Salary Survey: Opportunities improve for risk managers with right skills
Salary Survey
Opportunities improve for risk managers with right skills
The recent emphasis on error reduction in health care is creating new career opportunities for risk managers, with the overall outlook in the field considered promising. Income is holding steady for most risk managers, but it could increase in the near future as skilled risk managers become more valuable to employers, according to the exclusive 2000 Healthcare Risk Management salary survey.
Income is holding steady for the third year in a row; 1998 and 1999 had shown just a slight upward trend. This year, directors of risk management report a median income of $62,500, the same as last year and the year before. The median income for directors of risk management was $57,500 in 1997 and $52,000 in 1996.
In 1998, observers suggested the fast rise in income was the result of dramatic changes in risk managers’ job descriptions. The three years of the same results suggest that the market has adapted to the change in risk managers’ roles and further increases are not expected in response to that factor.
As in recent years, the largest block of 2000 survey respondents report an increase of 1% to 3% in income from the past year. Three percent reported a drop in income; 15% reported no change; 42% reported a 1% to 3% increase; 28% reported a 4% to 6% increase; 9% reported a 7% to 10% increase; 1% reported an 11% to 15% increase; and 2% reported a 21% or more increase.
About half report no change in staff size, with the rest split evenly between decreasing and increasing staff size. That is the same result seen last year. In the 1998 survey, 55% said there had been no change in their staff size, compared with 68% in 1997. In last year’s survey, 23% reported an increase in staff size, compared with only 2% the year before.
This year’s survey results continue to show a decline in the working hours for risk managers. Respondents report working a median of 41 to 45 hours per week, down from the 46 to 50 hours that were reported in 1998 and 1999. In the 1997 survey, 75% reported they worked 61 to 65 hours per week, way up from the 46 to 50 hours per week reported in 1996. Like the change in income, the decrease in overtime was attributed to the changes in job descriptions that had risk managers taking on new duties that might have been assigned to several other people in the past. The falling work hours suggest that the health care industry has accommodated the increased workload by taking on more staff or reducing the portion carried by the risk manager.
New opportunities on the horizon
The survey results may show a leveling of income and workload after recent years of increases, but the field is now ripe with career possibilities, says Fay Rozovsky, JD, MPH, DFASHRM, a risk management consultant in Richmond, VA. Rozovsky is president of the American Society for Healthcare Risk Management (ASHRM) in Chicago.
"Overall, this is a tremendous time of opportunity," she says. "We don’t have enough qualified risk managers in the country, and all the focus on reducing medical errors will just increase the need for people with the right skills."
Rozovsky cites the recent report from the Institute of Medicine as the catalyst for a major new focus on medical errors. Health care employers are jumping on the bandwagon and promising to reduce medical errors, and Rozovsky says they are going to turn to risk managers to get the job done.
"We’re still hearing about cutbacks in the field, but I think we’re coming to the end of that," she says. "We have to start thinking about what it takes to get us on track to patient safety and error reduction, and the person with the skill sets for that is the risk manager. We’ve been doing it for 20 years."
Bolster your organization
Similar thoughts come from Leilani Kicklighter, RN, ARM, MBA, DASHRM, assistant administrator for safety and risk management with the North Broward (FL) Hospital District and a past president of ASHRM. She says risk managers should look for opportunities to bolster their own efforts at reducing medical errors.
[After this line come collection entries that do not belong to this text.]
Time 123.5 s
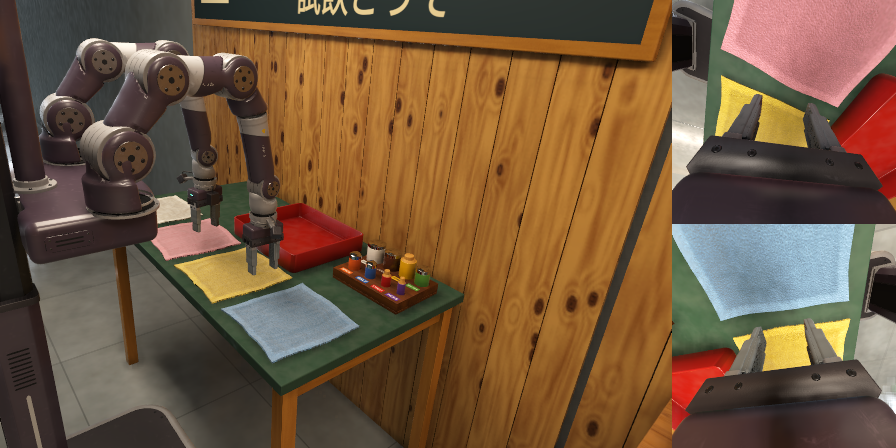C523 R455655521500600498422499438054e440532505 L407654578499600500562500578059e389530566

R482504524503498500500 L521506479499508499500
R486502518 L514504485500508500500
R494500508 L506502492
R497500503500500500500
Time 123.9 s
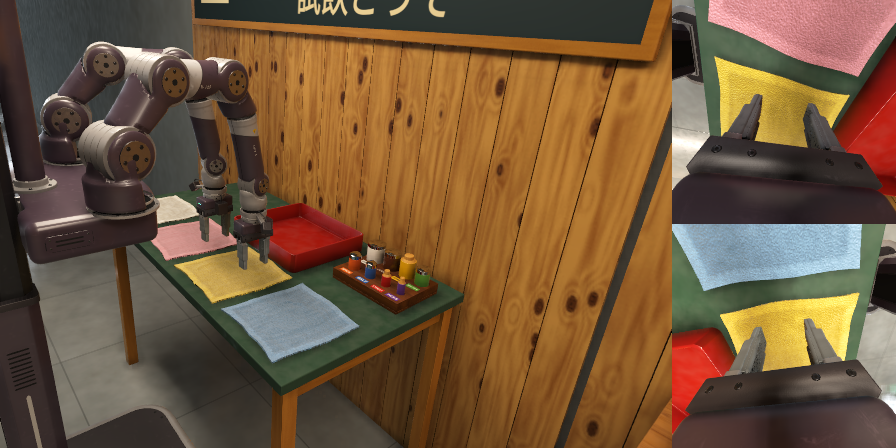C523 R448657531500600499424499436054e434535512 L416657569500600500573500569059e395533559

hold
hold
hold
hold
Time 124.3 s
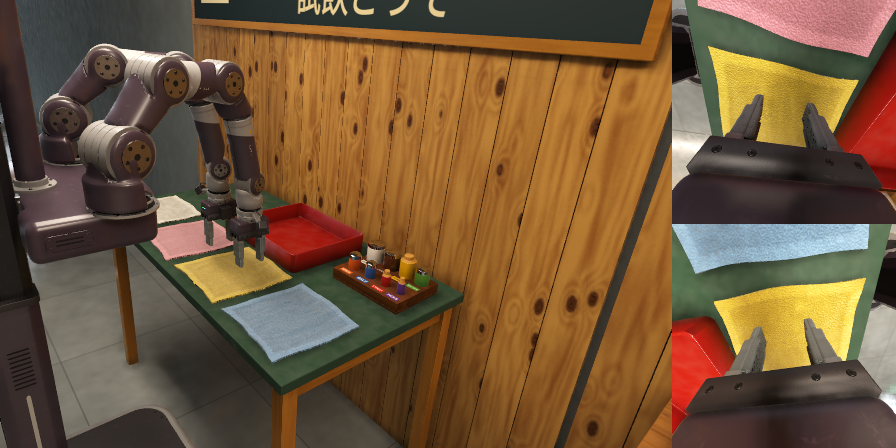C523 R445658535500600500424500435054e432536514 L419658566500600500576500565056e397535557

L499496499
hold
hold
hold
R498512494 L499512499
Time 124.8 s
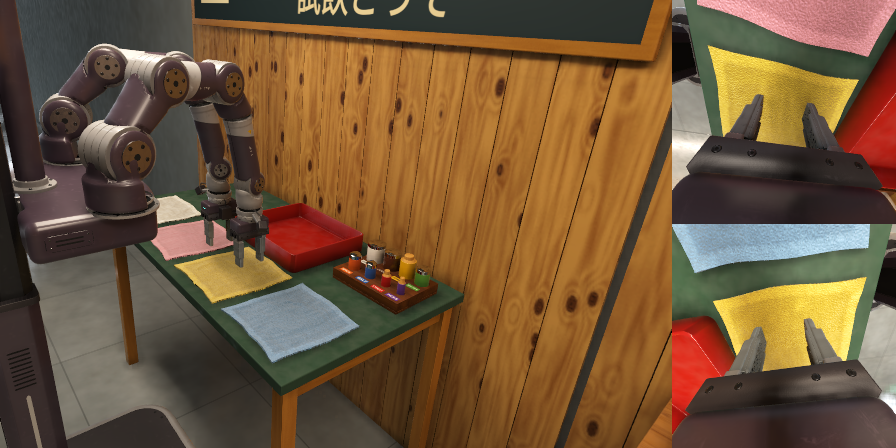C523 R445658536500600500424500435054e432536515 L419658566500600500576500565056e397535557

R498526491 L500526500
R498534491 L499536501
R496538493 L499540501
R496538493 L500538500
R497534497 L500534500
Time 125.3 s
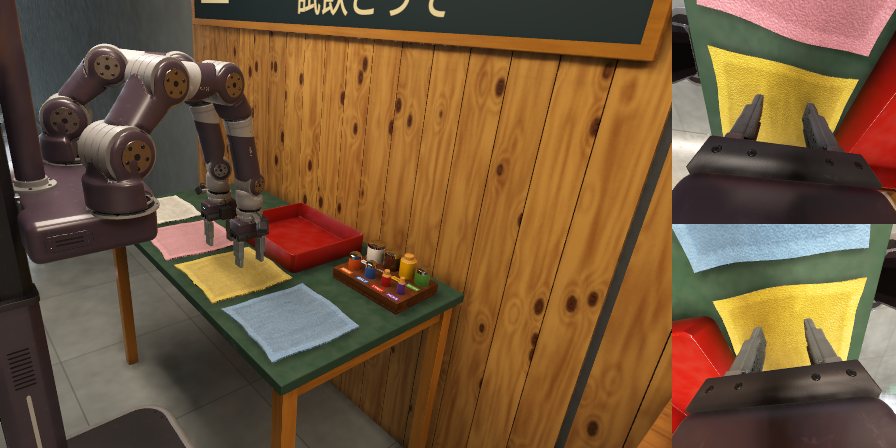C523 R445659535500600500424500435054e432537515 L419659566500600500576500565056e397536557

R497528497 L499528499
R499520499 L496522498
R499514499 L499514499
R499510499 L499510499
The Institute of Medicine report backs up everything risk managers have been saying all along, she says. Kicklighter suggests that risk managers use the report, and all the surrounding publicity, to push for improvements that might have received a poor reception in the past.
"If a risk manager could turn this into a benefit for themselves to get risk management issues strengthened within the organization, [they] should take every opportunity to take advantage of it," she says.
Even with the focus on medical errors, Rozovsky cautions that employers aren’t going to hand over the job to just any risk manager. She suggests that risk managers assess their skills and determine where they may need more education and experience.
"You will need a good knowledge base so you don’t get dazed by epidemiology and evidence-based outcomes or regulatory compliance in risk management," she says. "Take a look at what your facility’s needs are now and what they will be later. That’s where you need to concentrate in terms of your own development."
Expect more opportunities
Rozovsky also suspects that career opportunities will come with another increase in workload. That is particularly likely if health care employers cannot find enough qualified risk managers to fill positions. Risk managers also may see an increase in outsourcing and contract work, she says.
"There are only so many hours for the delightful risk manager to do his or her work," says Rozovsky. "We might be getting to the point where we have to develop specific skill sets and break the risk manager’s job down into manageable workloads."
Healthcare Risk Management mailed about 1,500 surveys to readers in the June 2000 issue. A total of 158 of them were returned, for a response rate of 11%. The results were tabulated and analyzed by American Health Consultants, publisher of HRM.